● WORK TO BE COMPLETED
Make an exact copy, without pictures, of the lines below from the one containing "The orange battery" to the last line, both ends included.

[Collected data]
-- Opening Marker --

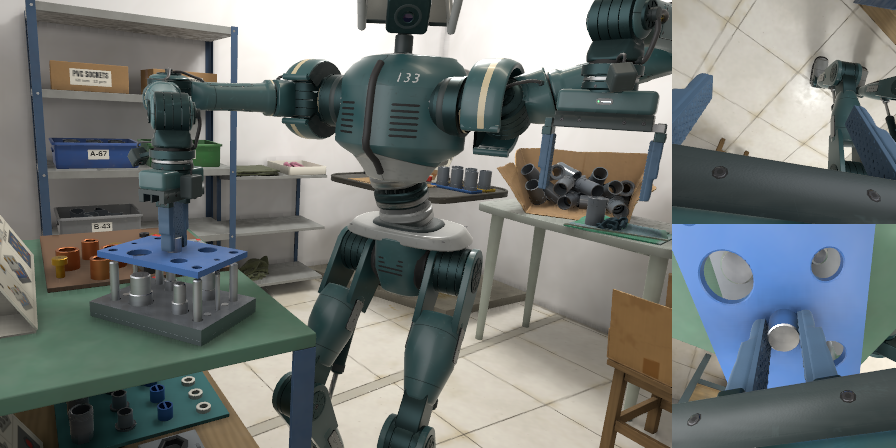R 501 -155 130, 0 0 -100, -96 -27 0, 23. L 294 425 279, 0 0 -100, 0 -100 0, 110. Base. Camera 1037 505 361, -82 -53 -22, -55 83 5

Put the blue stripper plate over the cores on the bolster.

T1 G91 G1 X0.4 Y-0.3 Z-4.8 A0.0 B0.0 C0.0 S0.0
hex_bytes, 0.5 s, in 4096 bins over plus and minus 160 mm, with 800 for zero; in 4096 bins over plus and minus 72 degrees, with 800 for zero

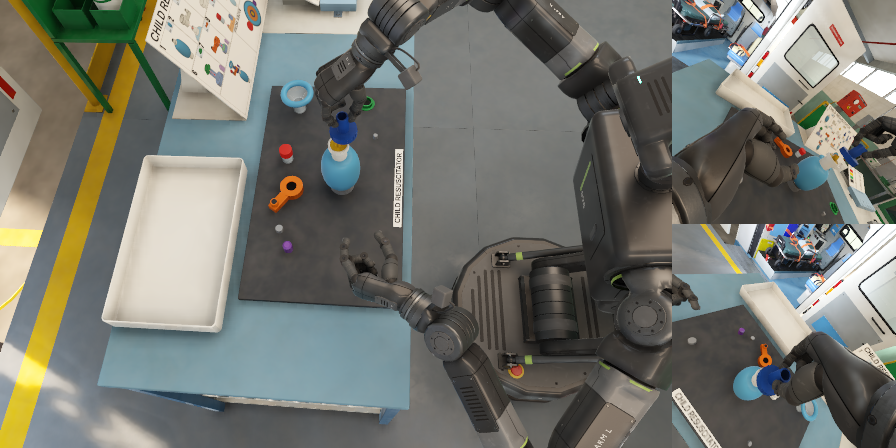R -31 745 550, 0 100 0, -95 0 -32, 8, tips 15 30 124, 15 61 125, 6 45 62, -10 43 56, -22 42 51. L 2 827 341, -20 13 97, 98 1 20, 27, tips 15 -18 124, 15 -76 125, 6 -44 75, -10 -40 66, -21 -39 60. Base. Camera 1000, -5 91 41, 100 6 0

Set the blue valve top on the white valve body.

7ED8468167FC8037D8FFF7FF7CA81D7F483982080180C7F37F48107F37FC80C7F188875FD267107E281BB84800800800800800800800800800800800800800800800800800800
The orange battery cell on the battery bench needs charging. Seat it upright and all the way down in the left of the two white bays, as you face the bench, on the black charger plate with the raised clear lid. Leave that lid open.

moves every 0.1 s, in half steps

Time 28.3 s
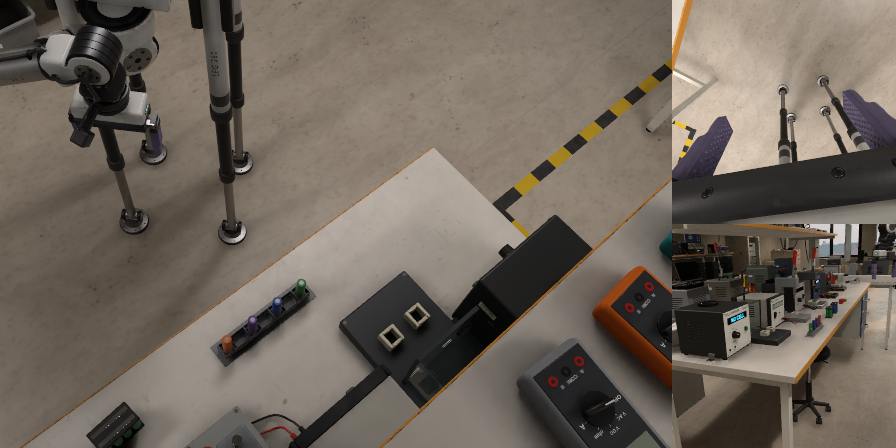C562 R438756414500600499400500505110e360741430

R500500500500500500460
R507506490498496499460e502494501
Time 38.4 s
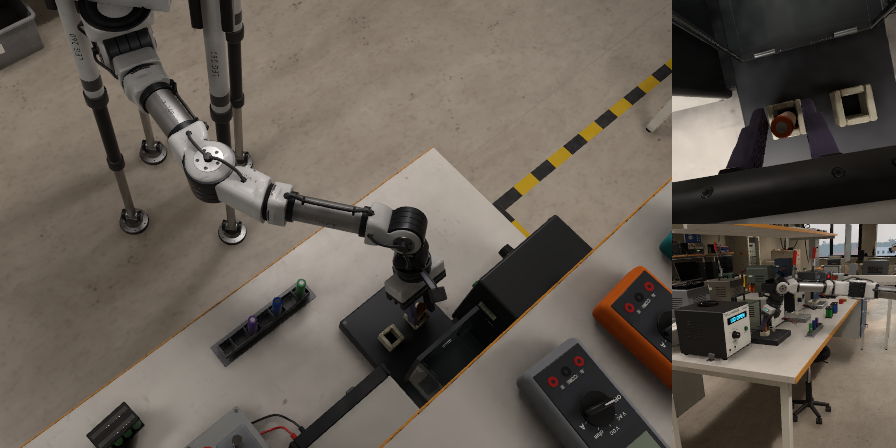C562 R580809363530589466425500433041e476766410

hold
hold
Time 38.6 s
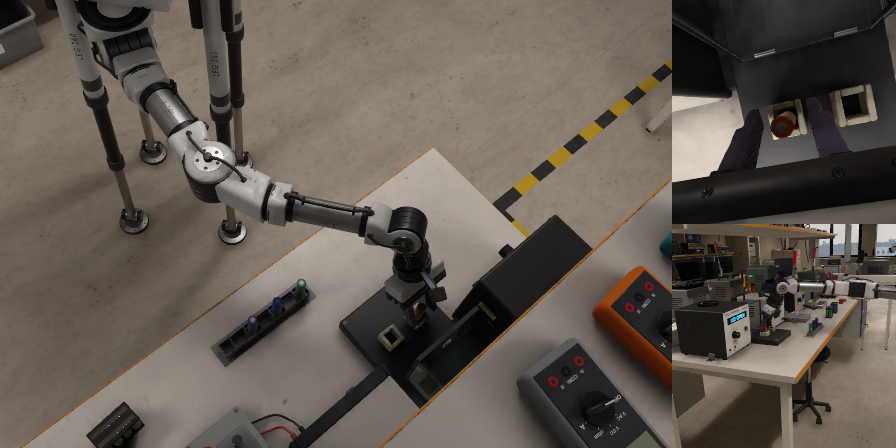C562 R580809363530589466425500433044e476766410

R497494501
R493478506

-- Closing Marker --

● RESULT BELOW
The orange battery cell on the battery bench needs charging. Seat it upright and all the way down in the left of the two white bays, as you face the bench, on the black charger plate with the raised clear lid. Leave that lid open.

moves every 0.1 s, in half steps

Time 28.3 s
C562 R438756414500600499400500505110e360741430

R500500500500500500460
R507506490498496499460e502494501
Time 38.4 s
C562 R580809363530589466425500433041e476766410

hold
hold
Time 38.6 s
C562 R580809363530589466425500433044e476766410

R497494501
R493478506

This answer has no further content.